LLM orchestration patterns: agents, tools, and loops —
On this page
Skip to contentOverview
Agent frameworks have proliferated faster than the empirical evidence supporting them. LangGraph, AutoGen, CrewAI, DSPy — each claims to solve the orchestration problem, but they solve different problems. This log maps the landscape by pattern, not by framework name.
ReAct: Reason + Act
ReAct is the simplest agent pattern and the most widely deployed. The model alternates between thinking (reasoning about what to do) and acting (calling a tool). Each cycle produces a thought, an action, an observation, and repeats until the model decides it has enough information.
Pros:
- Simple to implement. One loop, one prompt template.
- The model decides when it’s done, not a hard-coded iteration limit.
- Works surprisingly well for single-step tool use.
Cons:
- No memory between cycles. Each thought is based on the full conversation history, which grows unbounded.
- The model can get stuck in thought-action-observation loops if the tool output doesn’t provide the right signal.
- No way to plan ahead. The model reacts to each observation rather than following a strategy.
Plan-and-Execute
Plan-and-Execute separates the planning phase from the execution phase. The model first generates a plan (a sequence of steps), then executes each step sequentially.
Pros:
- The plan can be validated before execution begins.
- Steps can be parallelized if they’re independent.
- Easier to debug — you can see the plan and the execution separately.
Cons:
- Plans are brittle. A single failed step can invalidate the entire plan.
- The model’s planning ability is significantly weaker than its reasoning ability.

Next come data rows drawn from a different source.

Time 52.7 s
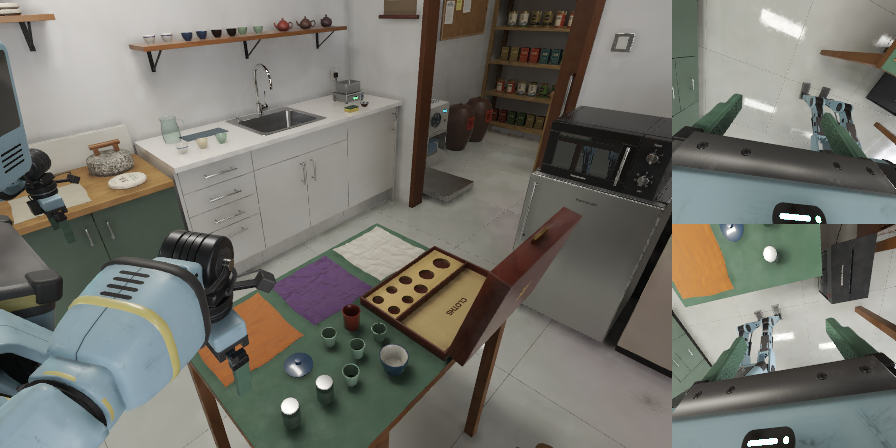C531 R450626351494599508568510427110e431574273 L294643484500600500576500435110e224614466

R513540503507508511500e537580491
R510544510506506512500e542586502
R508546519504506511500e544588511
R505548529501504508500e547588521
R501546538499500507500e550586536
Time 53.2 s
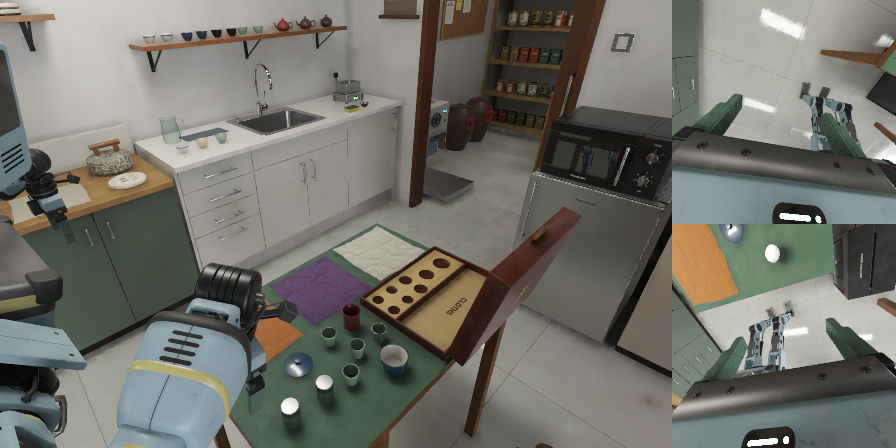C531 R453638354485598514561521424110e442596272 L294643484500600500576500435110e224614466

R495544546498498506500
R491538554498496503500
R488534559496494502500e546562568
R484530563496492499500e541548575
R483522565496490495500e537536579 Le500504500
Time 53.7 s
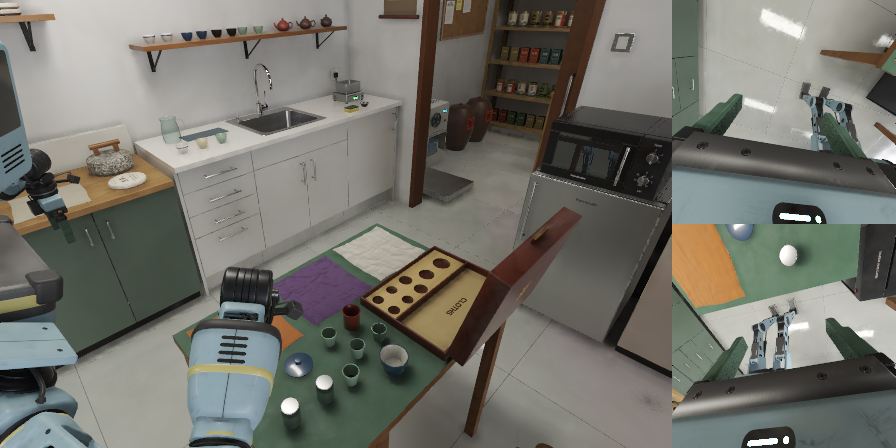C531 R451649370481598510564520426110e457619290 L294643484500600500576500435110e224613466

- Requires a separate prompt for planning vs. execution, which doubles the token cost.
Tool-Augmented Generation
This is the pattern most people call “RAG with tools” but it’s distinct from both ReAct and Plan-and-Execute. The model has access to a set of tools but doesn’t explicitly reason about when to use them. Instead, the system routes tool calls based on input classification.
Pros:
- Predictable routing. You know which tool will be called for which input type.
- No reasoning overhead. The model just generates the tool parameters.

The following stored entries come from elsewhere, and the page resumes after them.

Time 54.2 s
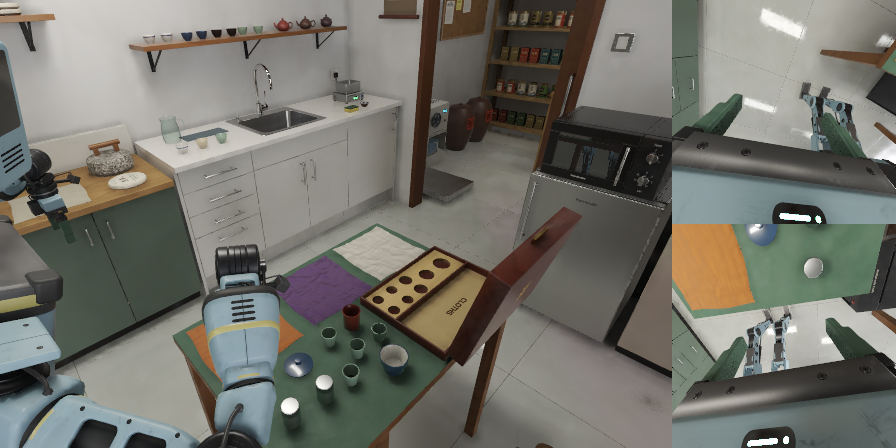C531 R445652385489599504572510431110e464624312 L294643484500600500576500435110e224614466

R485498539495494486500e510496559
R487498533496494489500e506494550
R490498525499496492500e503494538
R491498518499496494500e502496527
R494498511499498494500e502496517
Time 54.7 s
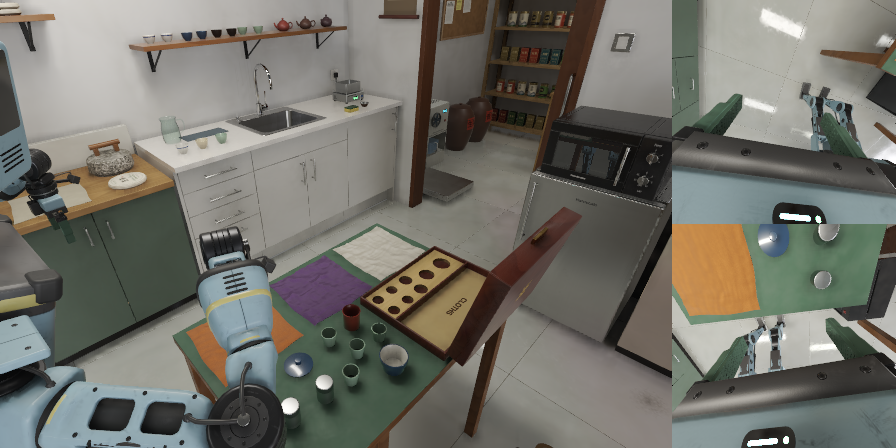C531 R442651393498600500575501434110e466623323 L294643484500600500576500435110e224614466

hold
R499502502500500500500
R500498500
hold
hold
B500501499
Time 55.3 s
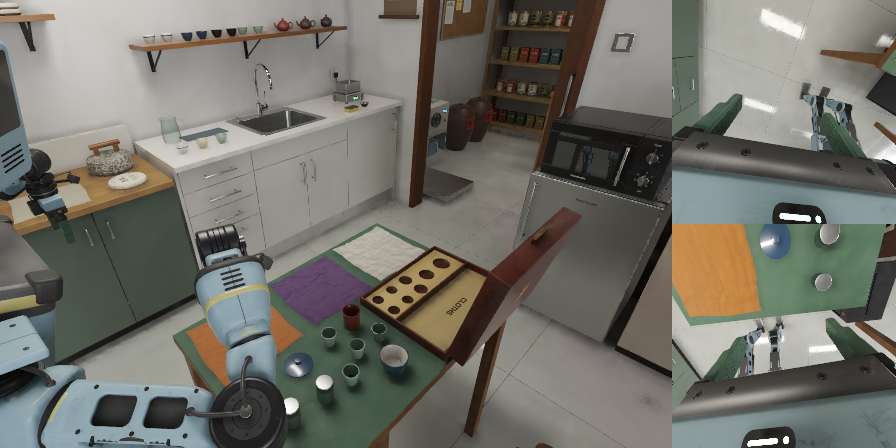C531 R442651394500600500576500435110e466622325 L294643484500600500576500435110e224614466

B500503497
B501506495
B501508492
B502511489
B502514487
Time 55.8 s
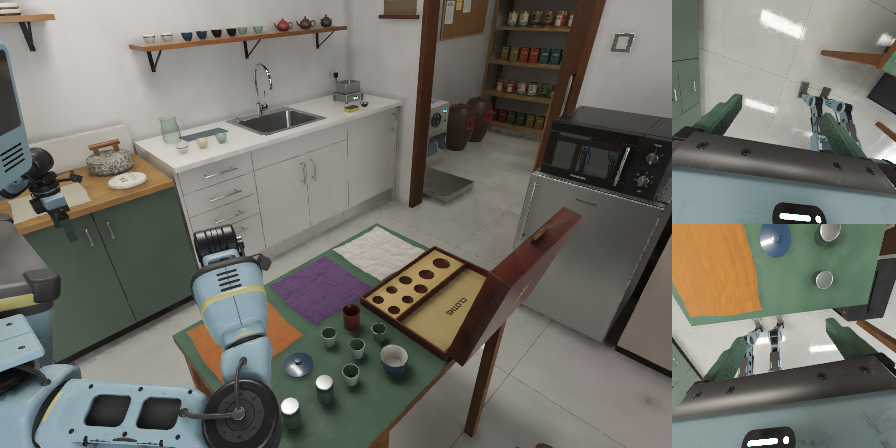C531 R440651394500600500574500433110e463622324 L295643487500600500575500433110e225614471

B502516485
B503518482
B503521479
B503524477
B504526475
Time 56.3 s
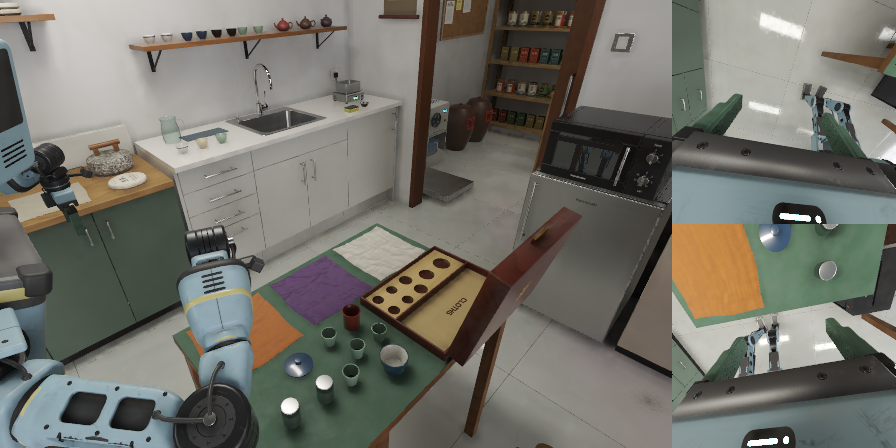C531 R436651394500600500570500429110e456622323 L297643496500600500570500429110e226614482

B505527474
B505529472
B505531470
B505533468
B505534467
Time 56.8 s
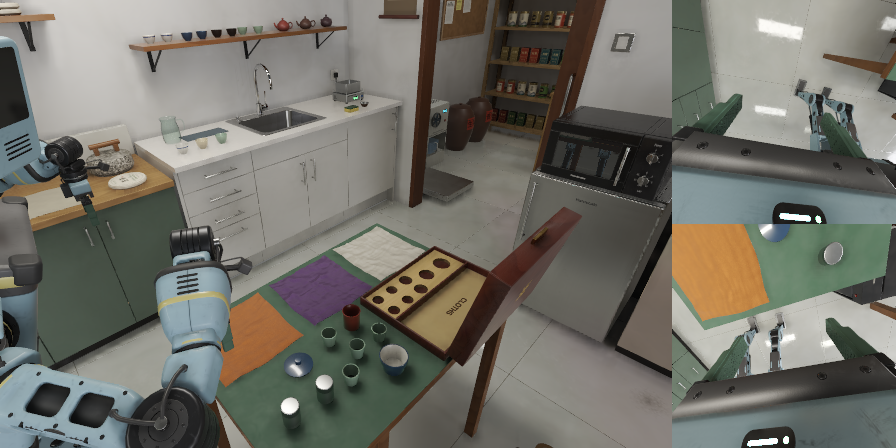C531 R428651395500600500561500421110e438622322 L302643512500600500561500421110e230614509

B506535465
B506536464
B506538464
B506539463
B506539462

- Easier to test and monitor.
Cons:
- Classification is fragile. Misclassifying an input sends it to the wrong tool.
- No ability to combine tools. If a task requires three tools, the system needs to orchestrate them externally.
- The model can’t discover new tool use patterns.
When Each Pattern Breaks
- ReAct breaks when the task requires more than 5-6 action cycles. The conversation history becomes too long, and the model loses track of which tools have been called.
- Plan-and-Execute breaks when the environment is non-deterministic. A plan that works in testing may fail in production because the state changed between planning and execution.
- Tool-Augmented Generation breaks when the input space is open-ended. If you can’t reliably classify inputs into tool categories, the routing fails.
Current Focus
Building a hybrid pattern that combines ReAct’s flexibility with Plan-and-Execute’s structure. The model generates a plan, but can revise it mid-execution based on observations. Early results are promising but the revision logic is the hard part.